PMC · DOI: 10.3389/fped.2025.1590586 · Frontiers in Pediatrics · 2025-07-16

## TL;DR

This study finds that overusing 20% human serum albumin in children after gut surgery leads to longer hospital stays and more complications.

## Contribution

The study identifies HSA overuse as an independent risk factor for poor outcomes in pediatric gastrointestinal surgery patients.

## Key findings

- HSA overuse was linked to prolonged postoperative hospital stay.
- HSA overuse increased the risk of postoperative complications.
- No clinical benefit was observed from HSA administration in this pediatric cohort.

## Abstract

This study aims to evaluate the effectiveness of administering 20% human serum albumin (HSA) on short-term clinical outcomes in pediatric patients undergoing enteric anastomosis, with a specific focus on postoperative hospital stay (PHS), postoperative fasting duration (PFD), and the incidence of postoperative complications (PCs).

This was a single-center, retrospective cohort study. Patients aged between 1 month and 18 years who underwent simple intestinal anastomosis were included. Comprehensive data, including patient demographics, prescribed medications, laboratory test results, and surgical records, were meticulously extracted from electronic patient dossiers. The primary endpoint was PHS. The second endpoint included PFD and PCs. Since this was a retrospective cohort study, we used propensity score matching (PSM) to balance different variables. The efficacy of 20% HSA on clinical outcomes was assessed by univariate and multivariate logistic regression analyses.

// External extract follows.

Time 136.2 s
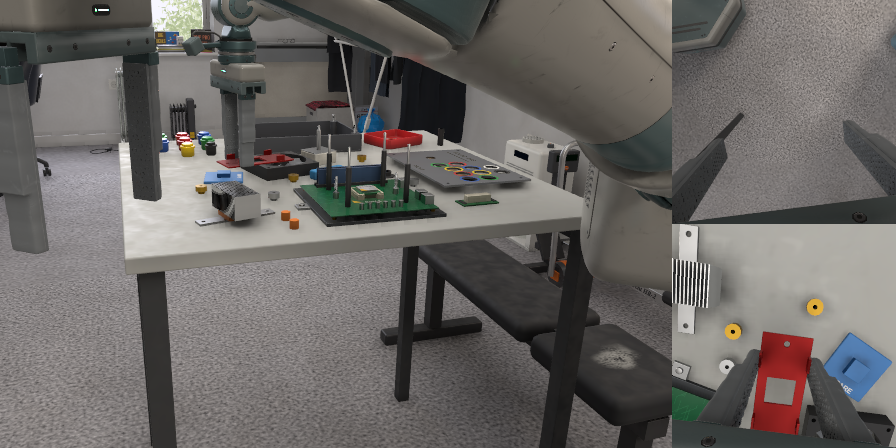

Among a cohort of 242 patients, 67 (27.69%) were administered 20% HSA for over 2 days during the early postoperative stage. A dose-related pattern of HSA efficacy on clinical outcomes was observed in the PSM cohort. After adjustment, HSA overuse was identified as an independent risk factor for prolonged PHS and a higher complication incidence, with odds ratios of 6.56 [95% confidence interval (CI): 2.12–20.32] and 5.14 (95% CI: 1.21–21.83), respectively.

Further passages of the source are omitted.